For the past two years, Indian banks had maintained relatively stable interest rates, creating an environment of predictability for borrowers and savers alike. However, recent developments have shattered this calm, as banks scramble to attract funds amid a growing liquidity shortage and a concerning credit-deposit imbalance.
As of February 2026, the landscape shifted dramatically. Credit growth surged to 13.7%, while deposit growth lagged behind at 10.9%. This disparity pushed the loan-to-deposit ratio to a staggering 82.5%, prompting banks to raise interest rates to levels not seen in years.
In a decisive moment, CSB Bank announced an interest rate of 8.32% for 91-day Certificates of Deposit (CDs), while Ujjivan Small Finance Bank and Equitas Small Finance Bank followed suit with rates of 8.25%. HDFC Bank and IDBI Bank offered slightly lower rates of 7.6% for short-term funds, reflecting the competitive nature of the current banking environment.
The urgency for banks to secure deposits is underscored by the fact that investments in CDs have skyrocketed to ₹6.64 lakh crore, marking a remarkable 75% growth over the last two years. This influx of funds is critical as banks navigate the liquidity crunch that experts predict will persist until FY27.
Moreover, the difference between three-month CD rates and Treasury Bill rates has widened to 210 basis points, the highest since March 2020. This shift indicates a growing concern among banks about funding costs and their implications for net interest margins (NIMs).
Fitch Ratings has warned that if funding costs continue to rise, NIMs could decrease by 20-30 basis points by FY27, further complicating the financial landscape for banks.

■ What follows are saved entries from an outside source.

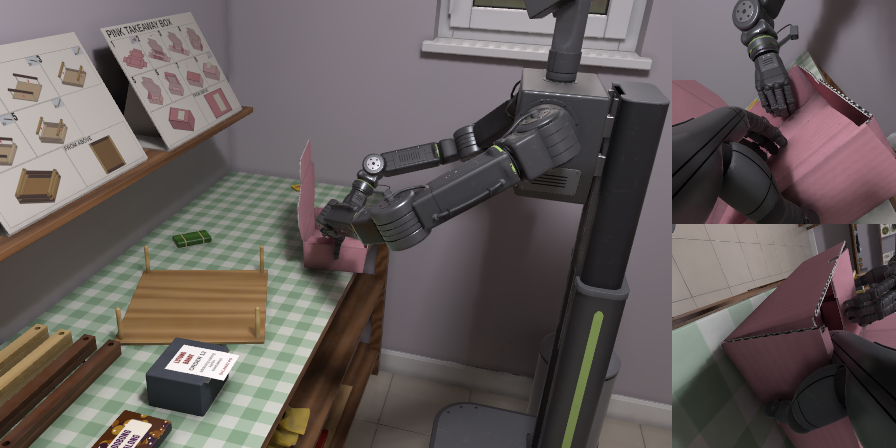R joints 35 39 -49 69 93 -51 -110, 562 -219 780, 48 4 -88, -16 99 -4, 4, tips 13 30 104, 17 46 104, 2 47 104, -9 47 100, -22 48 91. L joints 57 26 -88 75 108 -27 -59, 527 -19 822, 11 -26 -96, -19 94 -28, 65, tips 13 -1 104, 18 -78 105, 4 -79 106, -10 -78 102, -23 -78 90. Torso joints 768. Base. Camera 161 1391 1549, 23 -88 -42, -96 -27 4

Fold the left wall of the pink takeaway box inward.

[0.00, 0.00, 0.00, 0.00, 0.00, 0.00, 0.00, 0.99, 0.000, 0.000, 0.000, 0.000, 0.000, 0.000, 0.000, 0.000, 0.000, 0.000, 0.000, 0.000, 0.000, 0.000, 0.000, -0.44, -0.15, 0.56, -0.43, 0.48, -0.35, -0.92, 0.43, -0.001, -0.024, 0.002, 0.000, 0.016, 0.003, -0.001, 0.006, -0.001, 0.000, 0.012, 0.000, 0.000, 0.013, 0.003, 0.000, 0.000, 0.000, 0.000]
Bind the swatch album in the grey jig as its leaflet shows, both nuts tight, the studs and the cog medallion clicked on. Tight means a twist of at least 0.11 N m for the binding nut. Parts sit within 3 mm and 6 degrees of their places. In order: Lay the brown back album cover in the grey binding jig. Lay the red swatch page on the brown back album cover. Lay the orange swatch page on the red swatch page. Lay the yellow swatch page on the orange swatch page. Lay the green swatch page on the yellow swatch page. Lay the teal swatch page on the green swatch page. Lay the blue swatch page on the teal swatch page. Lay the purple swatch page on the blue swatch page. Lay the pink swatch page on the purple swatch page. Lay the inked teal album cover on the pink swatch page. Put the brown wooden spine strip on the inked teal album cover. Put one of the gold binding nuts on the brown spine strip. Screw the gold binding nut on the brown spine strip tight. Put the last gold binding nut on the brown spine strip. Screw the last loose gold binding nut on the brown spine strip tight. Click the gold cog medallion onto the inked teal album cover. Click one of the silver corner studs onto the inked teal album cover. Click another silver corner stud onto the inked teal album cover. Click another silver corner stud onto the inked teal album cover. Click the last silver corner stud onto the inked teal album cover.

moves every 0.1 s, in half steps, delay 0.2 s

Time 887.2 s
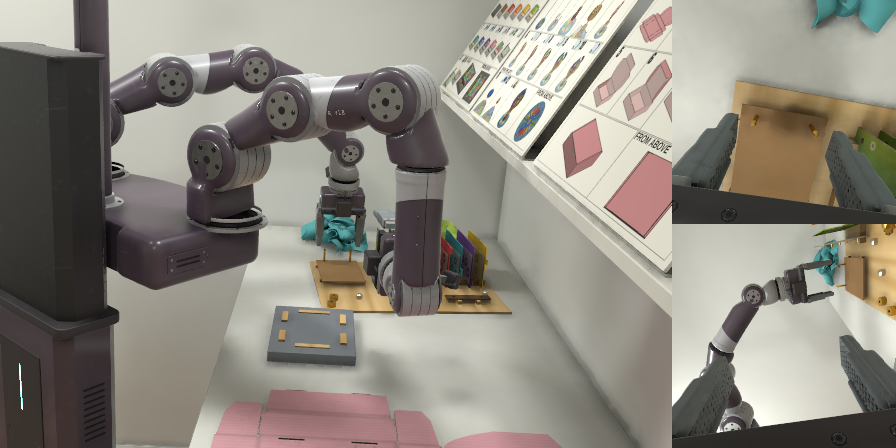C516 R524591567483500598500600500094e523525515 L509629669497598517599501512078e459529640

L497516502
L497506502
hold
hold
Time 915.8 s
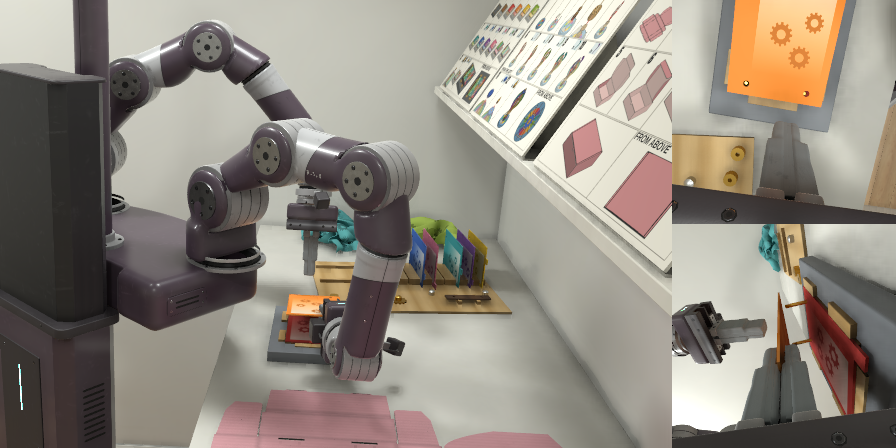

The current increase in interest rates has surpassed seasonal changes, according to experts, highlighting the severity of the situation.
As banks adjust to this new reality, the effects are being felt across the financial sector. Borrowers may face higher costs for loans, while savers could benefit from improved returns on deposits. The balance of power is shifting, and stakeholders are keenly observing how these changes will unfold.
In this evolving scenario, the resilience of the banking sector will be tested as it grapples with the dual challenges of attracting deposits and managing rising costs. The coming months will be crucial in determining the long-term implications of this liquidity crunch on the broader economy.
Details remain unconfirmed as the situation develops, but the urgency for banks to adapt to these changes is clear. The banking landscape in India is entering a new chapter, one that will require agility and foresight to navigate successfully.